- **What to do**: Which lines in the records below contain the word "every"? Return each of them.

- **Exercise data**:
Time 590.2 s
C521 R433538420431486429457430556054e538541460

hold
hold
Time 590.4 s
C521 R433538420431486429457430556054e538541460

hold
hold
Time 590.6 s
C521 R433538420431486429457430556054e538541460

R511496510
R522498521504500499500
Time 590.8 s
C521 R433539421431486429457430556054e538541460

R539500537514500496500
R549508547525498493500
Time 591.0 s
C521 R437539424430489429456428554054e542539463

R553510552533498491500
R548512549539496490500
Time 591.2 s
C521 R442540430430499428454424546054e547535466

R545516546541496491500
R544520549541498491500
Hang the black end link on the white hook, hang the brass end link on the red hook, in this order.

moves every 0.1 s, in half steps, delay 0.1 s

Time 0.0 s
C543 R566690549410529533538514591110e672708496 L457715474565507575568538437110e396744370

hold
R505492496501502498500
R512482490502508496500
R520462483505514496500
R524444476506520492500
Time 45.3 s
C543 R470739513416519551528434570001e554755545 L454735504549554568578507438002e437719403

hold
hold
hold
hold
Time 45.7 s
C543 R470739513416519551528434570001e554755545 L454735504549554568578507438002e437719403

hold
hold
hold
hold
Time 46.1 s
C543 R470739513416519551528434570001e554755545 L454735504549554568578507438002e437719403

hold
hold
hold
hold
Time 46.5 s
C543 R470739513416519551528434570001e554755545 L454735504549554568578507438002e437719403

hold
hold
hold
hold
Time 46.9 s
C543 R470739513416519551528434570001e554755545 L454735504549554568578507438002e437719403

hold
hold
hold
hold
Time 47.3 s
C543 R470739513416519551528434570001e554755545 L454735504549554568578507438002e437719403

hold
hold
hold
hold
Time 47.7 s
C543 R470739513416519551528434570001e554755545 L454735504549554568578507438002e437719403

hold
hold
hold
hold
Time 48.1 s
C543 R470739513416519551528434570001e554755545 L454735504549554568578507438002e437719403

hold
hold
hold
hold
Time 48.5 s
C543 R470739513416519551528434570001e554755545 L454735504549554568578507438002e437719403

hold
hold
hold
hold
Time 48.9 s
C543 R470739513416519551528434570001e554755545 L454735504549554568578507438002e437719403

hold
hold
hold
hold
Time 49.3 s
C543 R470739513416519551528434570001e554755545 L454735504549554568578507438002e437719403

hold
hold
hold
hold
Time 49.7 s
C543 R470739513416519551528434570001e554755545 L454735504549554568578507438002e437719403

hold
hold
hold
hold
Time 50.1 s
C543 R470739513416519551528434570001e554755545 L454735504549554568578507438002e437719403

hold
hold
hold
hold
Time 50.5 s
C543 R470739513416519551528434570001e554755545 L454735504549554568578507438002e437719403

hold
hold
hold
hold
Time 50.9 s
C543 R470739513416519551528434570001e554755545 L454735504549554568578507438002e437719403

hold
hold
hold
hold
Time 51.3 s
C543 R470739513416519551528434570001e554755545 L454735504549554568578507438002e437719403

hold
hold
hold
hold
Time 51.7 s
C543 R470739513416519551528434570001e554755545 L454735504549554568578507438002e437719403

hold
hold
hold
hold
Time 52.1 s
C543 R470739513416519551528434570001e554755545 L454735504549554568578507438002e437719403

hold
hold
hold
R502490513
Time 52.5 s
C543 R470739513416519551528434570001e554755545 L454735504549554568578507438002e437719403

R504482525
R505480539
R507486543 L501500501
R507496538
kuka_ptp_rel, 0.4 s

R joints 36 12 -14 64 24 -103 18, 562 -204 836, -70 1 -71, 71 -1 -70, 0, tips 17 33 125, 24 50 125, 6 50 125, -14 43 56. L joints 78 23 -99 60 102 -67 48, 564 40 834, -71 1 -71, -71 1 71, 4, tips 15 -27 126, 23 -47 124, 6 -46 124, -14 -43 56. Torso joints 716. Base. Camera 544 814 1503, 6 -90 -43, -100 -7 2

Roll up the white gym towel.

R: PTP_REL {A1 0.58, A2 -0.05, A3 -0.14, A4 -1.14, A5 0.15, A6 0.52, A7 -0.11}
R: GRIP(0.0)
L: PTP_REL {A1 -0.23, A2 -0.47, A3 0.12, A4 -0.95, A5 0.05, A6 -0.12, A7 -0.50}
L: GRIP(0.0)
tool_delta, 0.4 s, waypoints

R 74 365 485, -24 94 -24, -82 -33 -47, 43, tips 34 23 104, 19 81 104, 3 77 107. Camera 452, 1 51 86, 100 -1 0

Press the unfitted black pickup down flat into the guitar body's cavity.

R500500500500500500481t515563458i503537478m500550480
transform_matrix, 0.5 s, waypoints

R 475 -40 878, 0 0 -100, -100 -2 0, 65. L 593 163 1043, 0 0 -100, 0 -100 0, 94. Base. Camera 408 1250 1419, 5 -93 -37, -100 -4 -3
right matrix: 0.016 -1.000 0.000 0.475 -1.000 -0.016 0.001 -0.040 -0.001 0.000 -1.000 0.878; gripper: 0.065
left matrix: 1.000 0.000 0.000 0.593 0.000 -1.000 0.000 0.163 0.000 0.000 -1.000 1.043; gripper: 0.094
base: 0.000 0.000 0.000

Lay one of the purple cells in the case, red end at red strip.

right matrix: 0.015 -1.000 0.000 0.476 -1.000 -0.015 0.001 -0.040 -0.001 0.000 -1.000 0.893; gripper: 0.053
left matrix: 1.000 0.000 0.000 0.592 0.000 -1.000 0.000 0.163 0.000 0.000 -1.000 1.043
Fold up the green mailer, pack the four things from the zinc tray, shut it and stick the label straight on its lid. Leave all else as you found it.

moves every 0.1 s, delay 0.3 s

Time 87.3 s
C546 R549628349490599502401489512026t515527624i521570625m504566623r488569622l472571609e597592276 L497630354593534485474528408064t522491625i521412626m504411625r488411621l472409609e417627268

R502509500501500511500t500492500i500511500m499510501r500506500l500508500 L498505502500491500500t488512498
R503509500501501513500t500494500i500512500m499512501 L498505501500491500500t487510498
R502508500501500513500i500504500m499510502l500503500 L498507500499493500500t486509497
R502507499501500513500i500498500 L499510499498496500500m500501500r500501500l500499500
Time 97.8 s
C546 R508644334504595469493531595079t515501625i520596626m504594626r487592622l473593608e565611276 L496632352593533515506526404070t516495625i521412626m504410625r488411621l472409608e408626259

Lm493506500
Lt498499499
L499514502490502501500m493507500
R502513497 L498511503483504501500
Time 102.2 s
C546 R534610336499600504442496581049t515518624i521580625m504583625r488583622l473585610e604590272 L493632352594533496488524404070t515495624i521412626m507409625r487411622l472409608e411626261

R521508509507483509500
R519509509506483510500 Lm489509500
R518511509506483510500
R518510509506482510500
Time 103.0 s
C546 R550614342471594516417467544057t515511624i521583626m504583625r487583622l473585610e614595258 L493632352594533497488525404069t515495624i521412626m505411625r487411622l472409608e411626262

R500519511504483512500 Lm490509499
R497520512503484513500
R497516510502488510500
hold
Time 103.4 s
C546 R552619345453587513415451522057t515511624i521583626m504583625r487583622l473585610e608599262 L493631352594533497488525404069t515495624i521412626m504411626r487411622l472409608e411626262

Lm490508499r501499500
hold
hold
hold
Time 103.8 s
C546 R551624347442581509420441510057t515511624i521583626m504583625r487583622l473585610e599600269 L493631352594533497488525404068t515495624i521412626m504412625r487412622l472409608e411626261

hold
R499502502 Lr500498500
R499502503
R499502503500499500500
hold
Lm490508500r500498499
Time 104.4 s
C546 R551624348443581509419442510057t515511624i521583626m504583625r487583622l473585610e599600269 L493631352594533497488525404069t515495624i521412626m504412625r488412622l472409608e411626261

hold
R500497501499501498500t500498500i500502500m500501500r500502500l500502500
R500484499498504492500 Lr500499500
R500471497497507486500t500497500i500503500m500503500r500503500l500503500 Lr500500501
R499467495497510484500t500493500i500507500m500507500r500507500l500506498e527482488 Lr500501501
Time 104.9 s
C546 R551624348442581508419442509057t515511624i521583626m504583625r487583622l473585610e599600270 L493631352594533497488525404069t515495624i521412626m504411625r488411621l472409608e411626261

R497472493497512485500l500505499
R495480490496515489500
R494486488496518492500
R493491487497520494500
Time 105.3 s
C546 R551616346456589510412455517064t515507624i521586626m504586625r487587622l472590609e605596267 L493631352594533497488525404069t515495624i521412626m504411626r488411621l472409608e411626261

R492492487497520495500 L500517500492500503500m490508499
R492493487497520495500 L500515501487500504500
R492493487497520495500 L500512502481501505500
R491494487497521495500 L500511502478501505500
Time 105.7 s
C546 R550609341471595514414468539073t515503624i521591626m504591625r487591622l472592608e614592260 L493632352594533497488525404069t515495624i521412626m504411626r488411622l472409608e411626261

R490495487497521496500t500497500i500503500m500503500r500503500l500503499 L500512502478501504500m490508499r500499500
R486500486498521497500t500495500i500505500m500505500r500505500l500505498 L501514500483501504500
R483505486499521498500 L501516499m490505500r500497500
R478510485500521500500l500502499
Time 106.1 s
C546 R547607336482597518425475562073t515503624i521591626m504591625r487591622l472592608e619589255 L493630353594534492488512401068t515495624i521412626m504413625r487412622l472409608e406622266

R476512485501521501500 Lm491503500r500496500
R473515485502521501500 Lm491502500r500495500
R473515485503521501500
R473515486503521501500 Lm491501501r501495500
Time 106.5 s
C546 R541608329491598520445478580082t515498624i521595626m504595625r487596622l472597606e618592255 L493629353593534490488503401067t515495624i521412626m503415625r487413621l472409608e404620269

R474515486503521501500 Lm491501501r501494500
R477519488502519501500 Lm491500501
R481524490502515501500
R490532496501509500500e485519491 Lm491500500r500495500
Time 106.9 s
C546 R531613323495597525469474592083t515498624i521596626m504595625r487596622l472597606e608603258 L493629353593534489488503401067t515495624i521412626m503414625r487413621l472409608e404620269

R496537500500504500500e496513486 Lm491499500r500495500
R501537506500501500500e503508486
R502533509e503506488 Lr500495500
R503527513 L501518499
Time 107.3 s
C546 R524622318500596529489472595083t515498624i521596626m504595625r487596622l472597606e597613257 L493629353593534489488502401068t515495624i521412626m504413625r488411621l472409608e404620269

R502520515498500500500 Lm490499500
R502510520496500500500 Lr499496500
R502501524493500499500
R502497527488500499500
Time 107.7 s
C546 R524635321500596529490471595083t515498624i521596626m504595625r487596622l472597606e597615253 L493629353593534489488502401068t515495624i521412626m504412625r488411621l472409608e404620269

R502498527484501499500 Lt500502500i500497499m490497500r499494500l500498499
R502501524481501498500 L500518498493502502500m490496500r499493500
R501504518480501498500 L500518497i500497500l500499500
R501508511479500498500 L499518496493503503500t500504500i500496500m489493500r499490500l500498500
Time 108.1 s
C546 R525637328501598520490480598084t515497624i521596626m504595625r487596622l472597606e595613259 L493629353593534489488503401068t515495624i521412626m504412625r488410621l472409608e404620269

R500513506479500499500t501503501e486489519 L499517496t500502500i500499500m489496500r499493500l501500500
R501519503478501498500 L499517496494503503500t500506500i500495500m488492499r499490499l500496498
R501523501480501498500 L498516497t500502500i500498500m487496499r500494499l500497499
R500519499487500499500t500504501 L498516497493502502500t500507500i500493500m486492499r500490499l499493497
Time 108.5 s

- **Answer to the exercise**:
moves every 0.1 s, in half steps, delay 0.1 s
moves every 0.1 s, delay 0.3 s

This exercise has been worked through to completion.